At first glance, the U.S. tariff escalation appears to serve two practical objectives: reducing the trade deficit and weakening China’s manufacturing dominance, especially in strategic sectors.
During the first wave of Trump-era tariffs, I spoke with several Chinese manufacturing owners who explained to me how fragile industry margins are. Average profit margin barely reaches 10%. At 30% tariff rate, factories can barely stay afloat by using a combination of creative tactics, including shipping goods in de minimis parcels which are duty free, finishing assembly in 3rd country hubs, and splitting the added costs with clients, all while trying to avoid passing excessive expenses on to end consumers. Beyond that threshold the supply chain unravels. At 150%, tariff becomes a de facto embargo, one which we can only assume is used as negotiation tactics to force Beijing into concessions.
Moving beyond intent, let’s now examine whether these tariff objectives are achievable in practice.
The Structural Trade Gap: Reserve Currency Trap and Fiscal Imbalance
Rather than viewing trade deficits through a reflexive mercantilist lens, modern macroeconomics explains persistent trade gaps through a national accounting lens:
Trade balance = National saving - Domestic investment1.
The FRED chart below plots the accounting relationship in practice. The green line tracks the U.S. current-account balance.

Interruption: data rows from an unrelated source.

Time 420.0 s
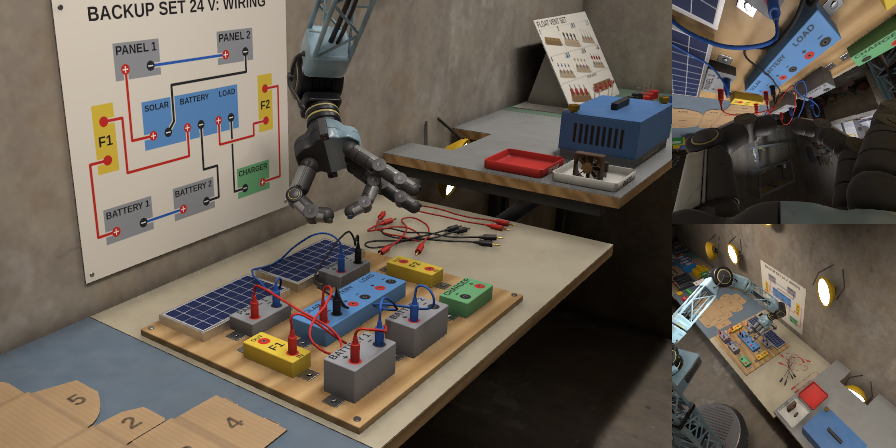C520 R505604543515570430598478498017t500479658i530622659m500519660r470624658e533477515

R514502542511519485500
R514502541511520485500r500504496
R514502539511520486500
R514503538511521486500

The blue line shows net lending (saving - investment) for the private sector while the red line shows net lending for the government. Add the blue and red lines together, you obtain the green line almost year for year, visually confirming that the external trade balance is nothing more than the mirror image of the combined saving-investment gaps of households, firms, and the public budget.
When a country saves less than it invests, it must import the difference in the form of foreign goods and capital. The United States runs the world’s largest capital markets and issues the reserve currency, so global investors constantly recycle their excess savings into dollar assets in the forms of U.S. Treasuries, equities and real estates. Those capital inflows finance domestic investment that exceeds America’s meager household savings and, by arithmetic, require a goods-and-services deficit. In other words, the U.S. imports because the rest of the world chooses to save in dollars.

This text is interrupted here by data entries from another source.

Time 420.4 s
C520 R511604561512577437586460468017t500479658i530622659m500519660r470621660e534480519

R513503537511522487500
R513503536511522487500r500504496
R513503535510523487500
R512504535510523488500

At the same time, U.S. tech giants like Apple, Google, and Meta extract global income without proportional domestic reinvestment, supercharging consumption while the manufacturing backbone weakens. The result is a structural setup where the U.S. runs on imported goods and exported financial assets.
No tariff can reverse that equation unless policymakers tackle the deeper architecture of global capital flows.
Global Supply Chains Are Shifting, Not Departing From China
Over the past decade, some final assembly stages have migrated to a range of alternative manufacturing hubs across Southeast Asia, India, Eastern Europe and Latin America. Yet the industrial backbone, which Figure 2 shows now generates almost 60% of China’s export value in the form of intermediate goods, remains rooted in China’s coastal clusters.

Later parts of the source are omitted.